I am totally stumped, and hope that someone can point me in the right direction.

Imagine that there are 70 applicants for a job. Four committee members independently create a top-ten list from the applicant pool.

I believe there are 70! / (70 - 10)! possible lists. But what I am stumped by is the question of the probability of there being differing amounts of overlap between the lists, assuming that they were created randomly.

For example, what is the probability that only one of the 70 applicants will appear on all fours lists, assuming they were created independently and randomly? Or what is the probability that no applicants will appear on all four lists (independently and randomly created)? I've been drawing multinomial trees all morning for scaled-down versions of this situation to see if I can generate a solution that I can scale up, but to no avail. So I'm hoping that someone out there can either solve this for me or at least point me in the right direction.

Thank you!
 
Imagine that there are 70 applicants for a job.
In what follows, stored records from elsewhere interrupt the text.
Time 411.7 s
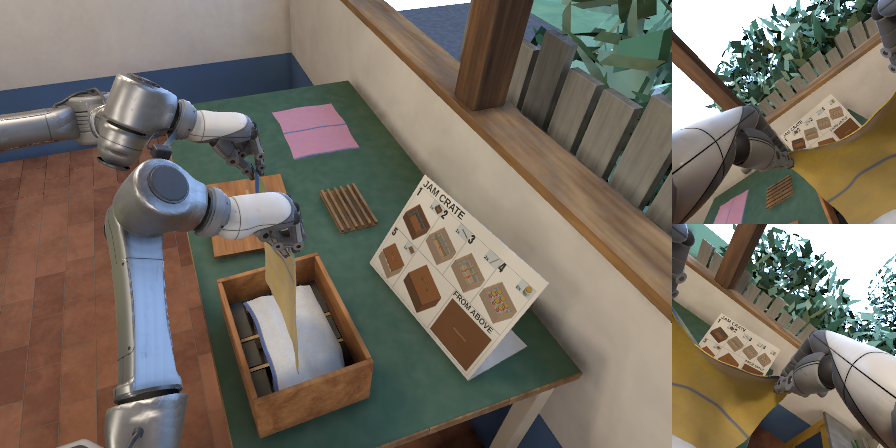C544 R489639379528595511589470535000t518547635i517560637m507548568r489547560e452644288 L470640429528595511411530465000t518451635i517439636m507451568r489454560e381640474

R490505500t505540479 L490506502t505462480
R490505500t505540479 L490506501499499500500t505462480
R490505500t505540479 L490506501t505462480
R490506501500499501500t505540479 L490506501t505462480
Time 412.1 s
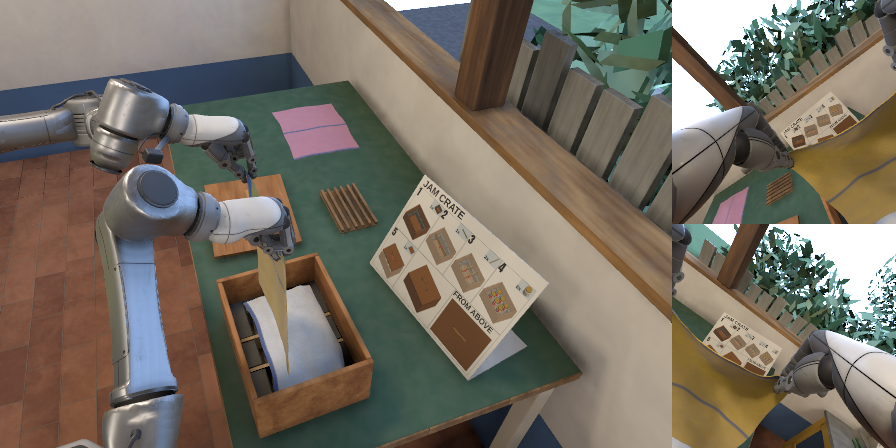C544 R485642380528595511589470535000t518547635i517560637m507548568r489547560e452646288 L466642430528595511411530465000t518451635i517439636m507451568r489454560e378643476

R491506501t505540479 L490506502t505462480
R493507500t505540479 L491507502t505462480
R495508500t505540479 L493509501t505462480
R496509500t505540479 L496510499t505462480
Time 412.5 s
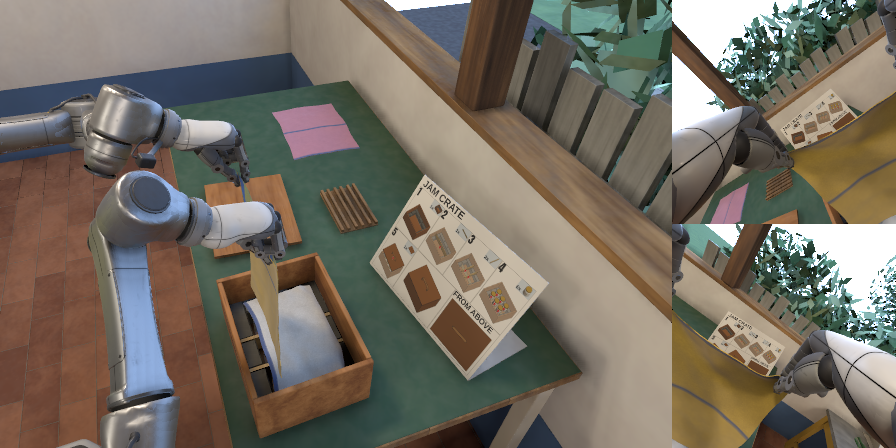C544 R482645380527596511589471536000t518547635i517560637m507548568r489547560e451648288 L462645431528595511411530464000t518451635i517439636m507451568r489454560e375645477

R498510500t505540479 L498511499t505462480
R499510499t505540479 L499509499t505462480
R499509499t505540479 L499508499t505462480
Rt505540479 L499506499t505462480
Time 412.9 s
Four committee members independently create a top-ten list from the applicant pool.

I believe there are 70! / (70 - 10)! possible lists. But what I am stumped by is the question of the probability of there being differing amounts of overlap between the lists, assuming that they were created randomly.

For example, what is the probability that only one of the 70 applicants will appear on all fours lists, assuming they were created independently and randomly? Or what is the probability that no applicants will appear on all four lists (independently and randomly created)? I've been drawing multinomial trees all morning for scaled-down versions of this situation to see if I can generate a solution that I can scale up, but to no avail. So I'm hoping that someone out there can either solve this for me or at least point me in the right direction.
I would need to know the exact question to be really confident of an answer.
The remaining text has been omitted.